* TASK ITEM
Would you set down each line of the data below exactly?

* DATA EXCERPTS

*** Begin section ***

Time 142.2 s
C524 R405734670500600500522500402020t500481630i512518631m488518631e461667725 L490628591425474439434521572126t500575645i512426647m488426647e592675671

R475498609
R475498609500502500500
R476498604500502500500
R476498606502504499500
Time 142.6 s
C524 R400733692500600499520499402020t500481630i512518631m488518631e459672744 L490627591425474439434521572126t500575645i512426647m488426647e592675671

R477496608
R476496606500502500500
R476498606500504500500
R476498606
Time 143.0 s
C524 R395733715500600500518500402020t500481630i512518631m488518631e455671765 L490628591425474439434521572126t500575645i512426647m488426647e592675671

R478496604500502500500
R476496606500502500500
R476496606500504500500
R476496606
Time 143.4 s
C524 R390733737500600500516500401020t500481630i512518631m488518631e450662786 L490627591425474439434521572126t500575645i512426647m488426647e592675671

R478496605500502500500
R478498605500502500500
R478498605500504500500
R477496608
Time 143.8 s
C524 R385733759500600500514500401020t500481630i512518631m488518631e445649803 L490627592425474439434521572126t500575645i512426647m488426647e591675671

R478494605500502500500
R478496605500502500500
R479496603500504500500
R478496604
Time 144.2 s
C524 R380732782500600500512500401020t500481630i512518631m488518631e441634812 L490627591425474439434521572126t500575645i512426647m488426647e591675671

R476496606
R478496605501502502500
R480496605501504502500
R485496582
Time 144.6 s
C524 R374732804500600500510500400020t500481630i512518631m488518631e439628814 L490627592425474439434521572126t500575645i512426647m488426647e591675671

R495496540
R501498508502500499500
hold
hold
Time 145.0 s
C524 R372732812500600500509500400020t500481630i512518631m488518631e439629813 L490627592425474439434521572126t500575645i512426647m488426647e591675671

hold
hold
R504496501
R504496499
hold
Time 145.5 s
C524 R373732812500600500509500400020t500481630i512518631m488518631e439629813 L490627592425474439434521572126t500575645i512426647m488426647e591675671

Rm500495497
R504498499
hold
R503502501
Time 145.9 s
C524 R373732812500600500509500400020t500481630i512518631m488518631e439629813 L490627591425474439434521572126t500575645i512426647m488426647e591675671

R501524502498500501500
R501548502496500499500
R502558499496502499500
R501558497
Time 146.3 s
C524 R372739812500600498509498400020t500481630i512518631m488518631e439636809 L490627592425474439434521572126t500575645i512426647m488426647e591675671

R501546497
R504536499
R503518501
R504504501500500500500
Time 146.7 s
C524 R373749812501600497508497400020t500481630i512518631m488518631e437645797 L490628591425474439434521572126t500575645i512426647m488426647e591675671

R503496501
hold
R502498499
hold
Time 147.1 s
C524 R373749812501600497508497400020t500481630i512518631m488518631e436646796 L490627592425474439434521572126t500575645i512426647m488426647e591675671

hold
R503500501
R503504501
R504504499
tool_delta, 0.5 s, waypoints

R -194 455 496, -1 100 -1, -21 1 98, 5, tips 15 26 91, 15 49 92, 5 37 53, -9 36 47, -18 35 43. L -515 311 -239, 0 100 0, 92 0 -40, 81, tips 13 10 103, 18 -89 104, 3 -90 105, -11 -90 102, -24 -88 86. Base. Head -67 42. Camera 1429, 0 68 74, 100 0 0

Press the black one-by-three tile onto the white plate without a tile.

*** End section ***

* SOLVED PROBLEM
Time 142.2 s
C524 R405734670500600500522500402020t500481630i512518631m488518631e461667725 L490628591425474439434521572126t500575645i512426647m488426647e592675671

R475498609
R475498609500502500500
R476498604500502500500
R476498606502504499500
Time 142.6 s
C524 R400733692500600499520499402020t500481630i512518631m488518631e459672744 L490627591425474439434521572126t500575645i512426647m488426647e592675671

R477496608
R476496606500502500500
R476498606500504500500
R476498606
Time 143.0 s
C524 R395733715500600500518500402020t500481630i512518631m488518631e455671765 L490628591425474439434521572126t500575645i512426647m488426647e592675671

R478496604500502500500
R476496606500502500500
R476496606500504500500
R476496606
Time 143.4 s
C524 R390733737500600500516500401020t500481630i512518631m488518631e450662786 L490627591425474439434521572126t500575645i512426647m488426647e592675671

R478496605500502500500
R478498605500502500500
R478498605500504500500
R477496608
Time 143.8 s
C524 R385733759500600500514500401020t500481630i512518631m488518631e445649803 L490627592425474439434521572126t500575645i512426647m488426647e591675671

R478494605500502500500
R478496605500502500500
R479496603500504500500
R478496604
Time 144.2 s
C524 R380732782500600500512500401020t500481630i512518631m488518631e441634812 L490627591425474439434521572126t500575645i512426647m488426647e591675671

R476496606
R478496605501502502500
R480496605501504502500
R485496582
Time 144.6 s
C524 R374732804500600500510500400020t500481630i512518631m488518631e439628814 L490627592425474439434521572126t500575645i512426647m488426647e591675671

R495496540
R501498508502500499500
hold
hold
Time 145.0 s
C524 R372732812500600500509500400020t500481630i512518631m488518631e439629813 L490627592425474439434521572126t500575645i512426647m488426647e591675671

hold
hold
R504496501
R504496499
hold
Time 145.5 s
C524 R373732812500600500509500400020t500481630i512518631m488518631e439629813 L490627592425474439434521572126t500575645i512426647m488426647e591675671

Rm500495497
R504498499
hold
R503502501
Time 145.9 s
C524 R373732812500600500509500400020t500481630i512518631m488518631e439629813 L490627591425474439434521572126t500575645i512426647m488426647e591675671

R501524502498500501500
R501548502496500499500
R502558499496502499500
R501558497
Time 146.3 s
C524 R372739812500600498509498400020t500481630i512518631m488518631e439636809 L490627592425474439434521572126t500575645i512426647m488426647e591675671

R501546497
R504536499
R503518501
R504504501500500500500
Time 146.7 s
C524 R373749812501600497508497400020t500481630i512518631m488518631e437645797 L490628591425474439434521572126t500575645i512426647m488426647e591675671

R503496501
hold
R502498499
hold
Time 147.1 s
C524 R373749812501600497508497400020t500481630i512518631m488518631e436646796 L490627592425474439434521572126t500575645i512426647m488426647e591675671

hold
R503500501
R503504501
R504504499
tool_delta, 0.5 s, waypoints

R -194 455 496, -1 100 -1, -21 1 98, 5, tips 15 26 91, 15 49 92, 5 37 53, -9 36 47, -18 35 43. L -515 311 -239, 0 100 0, 92 0 -40, 81, tips 13 10 103, 18 -89 104, 3 -90 105, -11 -90 102, -24 -88 86. Base. Head -67 42. Camera 1429, 0 68 74, 100 0 0

Press the black one-by-three tile onto the white plate without a tile.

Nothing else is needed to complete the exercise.